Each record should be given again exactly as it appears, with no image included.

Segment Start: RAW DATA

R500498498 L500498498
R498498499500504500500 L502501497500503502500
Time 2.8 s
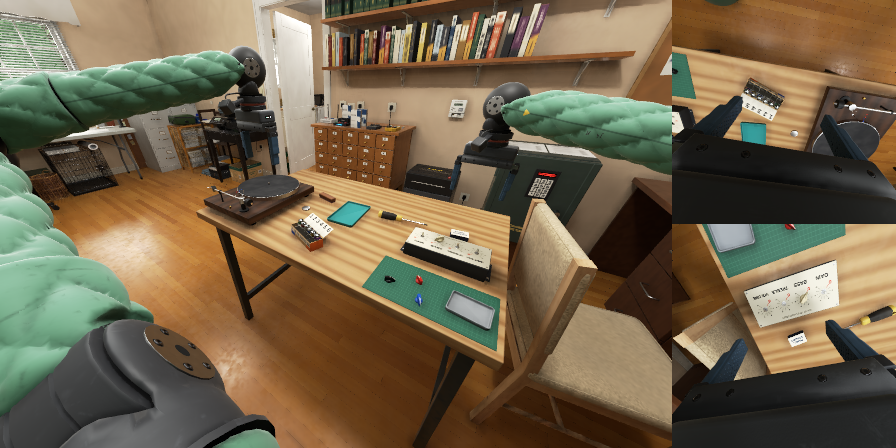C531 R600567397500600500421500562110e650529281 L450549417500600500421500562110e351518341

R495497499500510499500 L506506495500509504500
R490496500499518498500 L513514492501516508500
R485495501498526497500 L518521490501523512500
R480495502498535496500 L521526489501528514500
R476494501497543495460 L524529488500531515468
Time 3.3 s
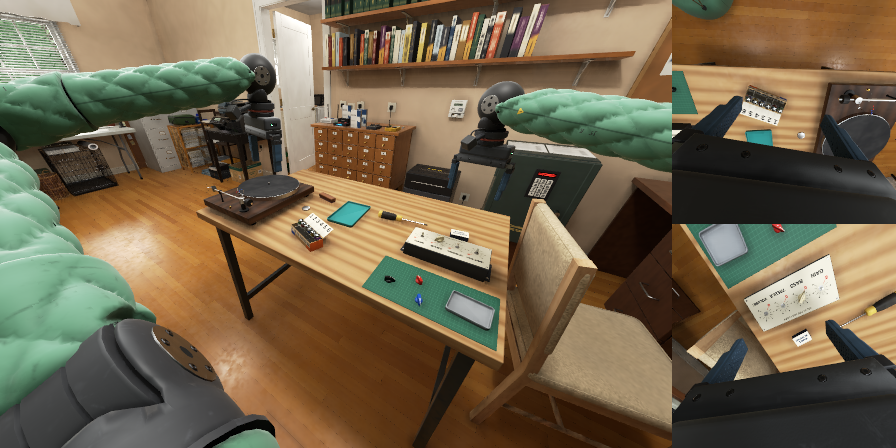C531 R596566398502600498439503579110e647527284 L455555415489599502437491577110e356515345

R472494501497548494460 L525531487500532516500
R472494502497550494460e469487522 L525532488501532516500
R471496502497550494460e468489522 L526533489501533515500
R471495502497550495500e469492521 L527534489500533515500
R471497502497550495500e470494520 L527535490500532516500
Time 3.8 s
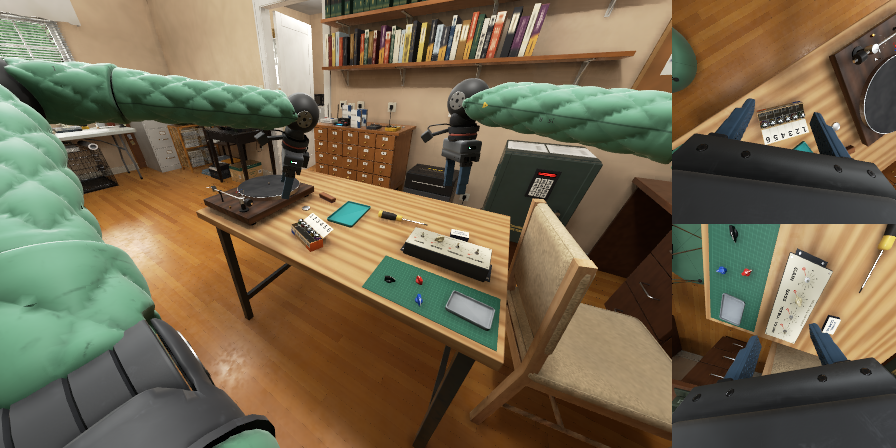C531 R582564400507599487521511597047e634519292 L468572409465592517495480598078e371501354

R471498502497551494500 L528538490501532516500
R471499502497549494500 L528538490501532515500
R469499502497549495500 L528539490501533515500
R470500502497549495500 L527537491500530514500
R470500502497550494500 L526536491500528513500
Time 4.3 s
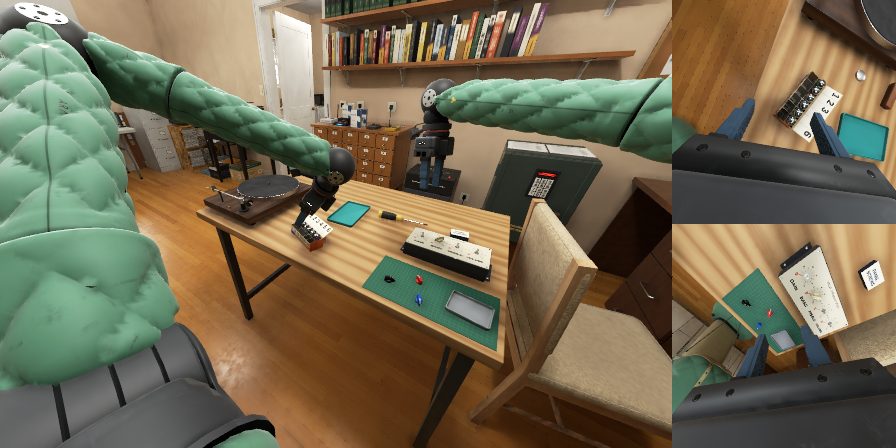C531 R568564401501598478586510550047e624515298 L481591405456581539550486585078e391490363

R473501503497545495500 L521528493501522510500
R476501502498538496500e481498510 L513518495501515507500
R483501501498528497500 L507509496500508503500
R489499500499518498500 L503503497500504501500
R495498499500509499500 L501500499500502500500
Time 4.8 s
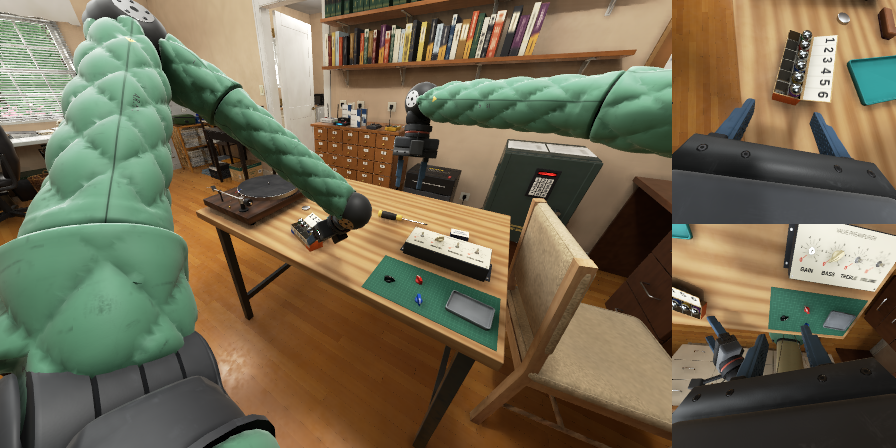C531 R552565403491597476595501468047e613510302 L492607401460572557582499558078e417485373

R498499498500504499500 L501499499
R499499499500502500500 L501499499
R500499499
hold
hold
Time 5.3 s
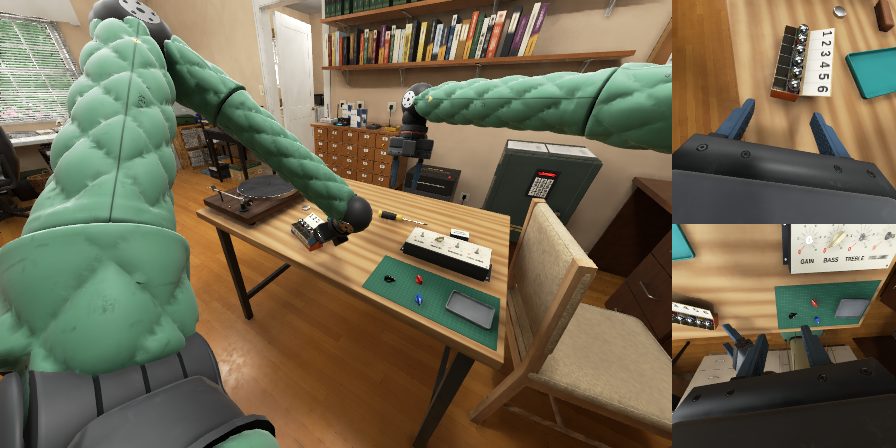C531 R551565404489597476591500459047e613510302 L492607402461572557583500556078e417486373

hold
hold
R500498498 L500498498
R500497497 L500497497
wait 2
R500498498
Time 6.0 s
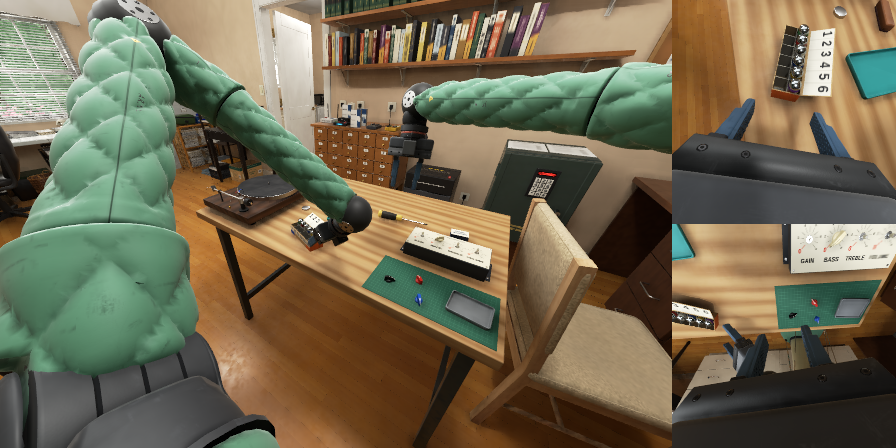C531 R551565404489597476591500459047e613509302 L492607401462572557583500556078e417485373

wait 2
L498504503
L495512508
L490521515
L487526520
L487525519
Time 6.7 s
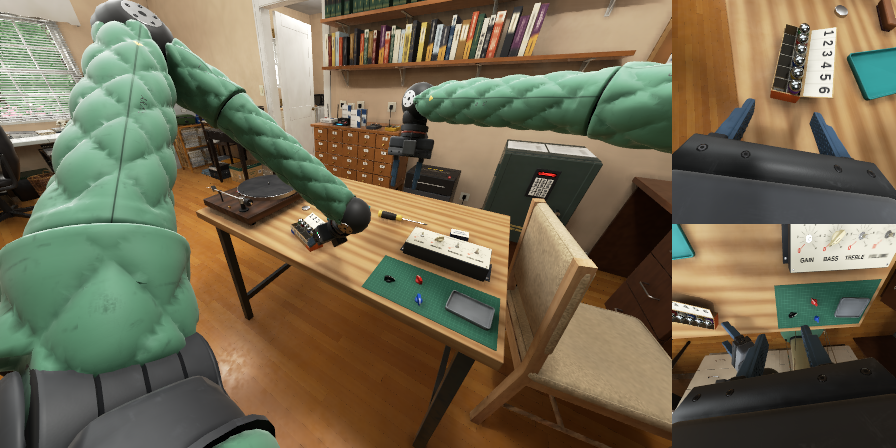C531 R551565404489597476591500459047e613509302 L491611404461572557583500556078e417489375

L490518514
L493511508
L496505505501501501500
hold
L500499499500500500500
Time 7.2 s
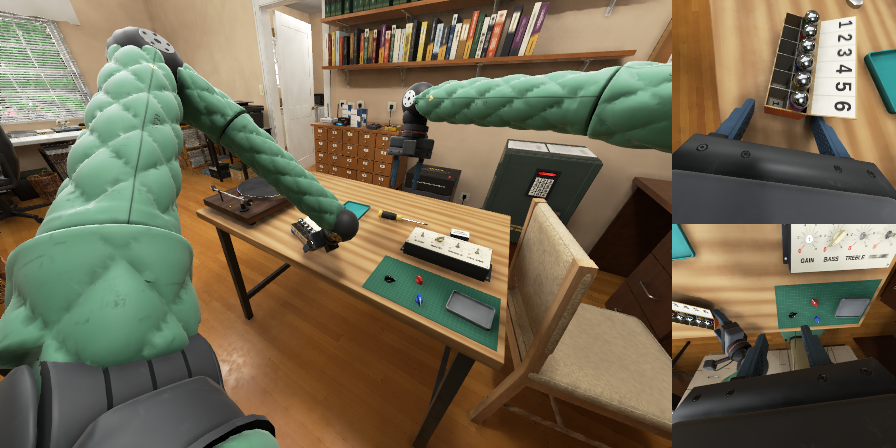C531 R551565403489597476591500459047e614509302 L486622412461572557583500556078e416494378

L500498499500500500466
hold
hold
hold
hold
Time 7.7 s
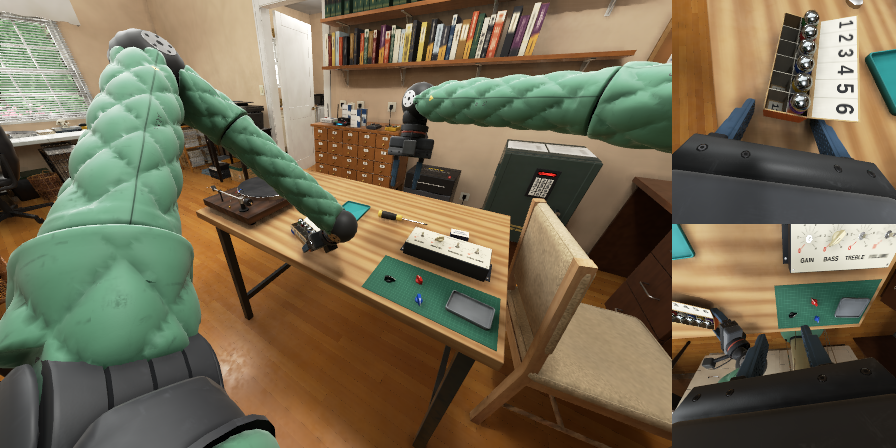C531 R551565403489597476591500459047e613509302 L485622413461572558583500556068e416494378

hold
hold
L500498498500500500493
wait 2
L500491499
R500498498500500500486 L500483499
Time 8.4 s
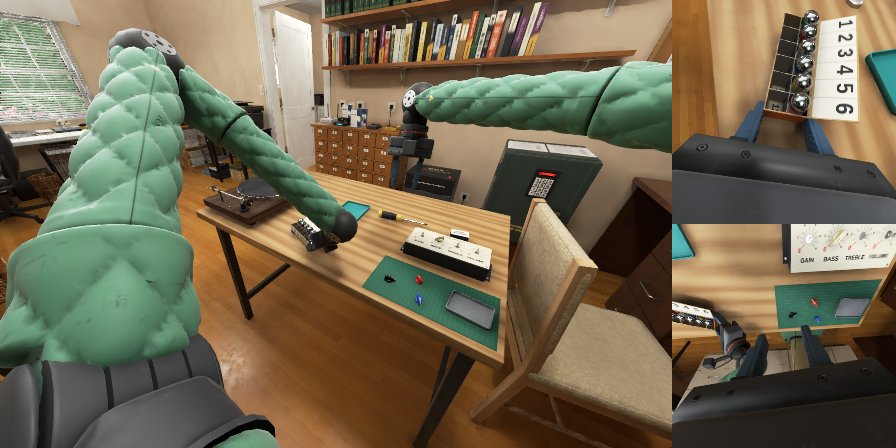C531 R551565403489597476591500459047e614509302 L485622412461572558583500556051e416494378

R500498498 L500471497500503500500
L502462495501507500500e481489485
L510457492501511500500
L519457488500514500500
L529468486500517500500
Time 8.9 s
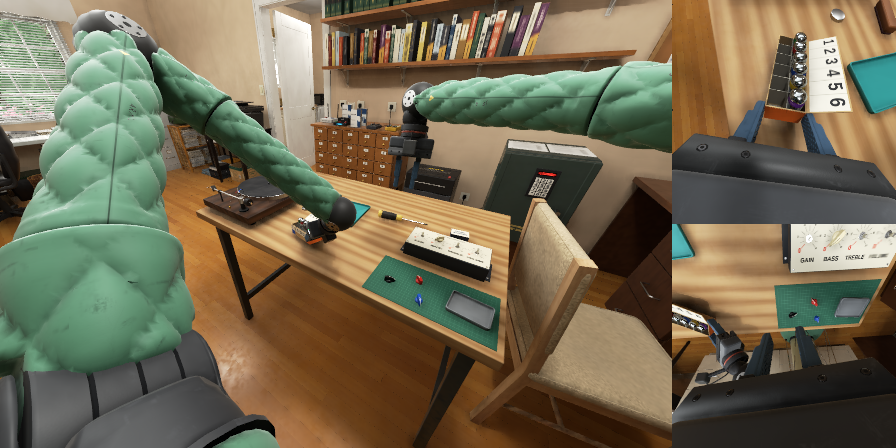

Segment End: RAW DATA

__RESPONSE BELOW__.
R500498498 L500498498
R498498499500504500500 L502501497500503502500
Time 2.8 s
C531 R600567397500600500421500562110e650529281 L450549417500600500421500562110e351518341

R495497499500510499500 L506506495500509504500
R490496500499518498500 L513514492501516508500
R485495501498526497500 L518521490501523512500
R480495502498535496500 L521526489501528514500
R476494501497543495460 L524529488500531515468
Time 3.3 s
C531 R596566398502600498439503579110e647527284 L455555415489599502437491577110e356515345

R472494501497548494460 L525531487500532516500
R472494502497550494460e469487522 L525532488501532516500
R471496502497550494460e468489522 L526533489501533515500
R471495502497550495500e469492521 L527534489500533515500
R471497502497550495500e470494520 L527535490500532516500
Time 3.8 s
C531 R582564400507599487521511597047e634519292 L468572409465592517495480598078e371501354

R471498502497551494500 L528538490501532516500
R471499502497549494500 L528538490501532515500
R469499502497549495500 L528539490501533515500
R470500502497549495500 L527537491500530514500
R470500502497550494500 L526536491500528513500
Time 4.3 s
C531 R568564401501598478586510550047e624515298 L481591405456581539550486585078e391490363

R473501503497545495500 L521528493501522510500
R476501502498538496500e481498510 L513518495501515507500
R483501501498528497500 L507509496500508503500
R489499500499518498500 L503503497500504501500
R495498499500509499500 L501500499500502500500
Time 4.8 s
C531 R552565403491597476595501468047e613510302 L492607401460572557582499558078e417485373

R498499498500504499500 L501499499
R499499499500502500500 L501499499
R500499499
hold
hold
Time 5.3 s
C531 R551565404489597476591500459047e613510302 L492607402461572557583500556078e417486373

hold
hold
R500498498 L500498498
R500497497 L500497497
wait 2
R500498498
Time 6.0 s
C531 R551565404489597476591500459047e613509302 L492607401462572557583500556078e417485373

wait 2
L498504503
L495512508
L490521515
L487526520
L487525519
Time 6.7 s
C531 R551565404489597476591500459047e613509302 L491611404461572557583500556078e417489375

L490518514
L493511508
L496505505501501501500
hold
L500499499500500500500
Time 7.2 s
C531 R551565403489597476591500459047e614509302 L486622412461572557583500556078e416494378

L500498499500500500466
hold
hold
hold
hold
Time 7.7 s
C531 R551565403489597476591500459047e613509302 L485622413461572558583500556068e416494378

hold
hold
L500498498500500500493
wait 2
L500491499
R500498498500500500486 L500483499
Time 8.4 s
C531 R551565403489597476591500459047e614509302 L485622412461572558583500556051e416494378

R500498498 L500471497500503500500
L502462495501507500500e481489485
L510457492501511500500
L519457488500514500500
L529468486500517500500
Time 8.9 s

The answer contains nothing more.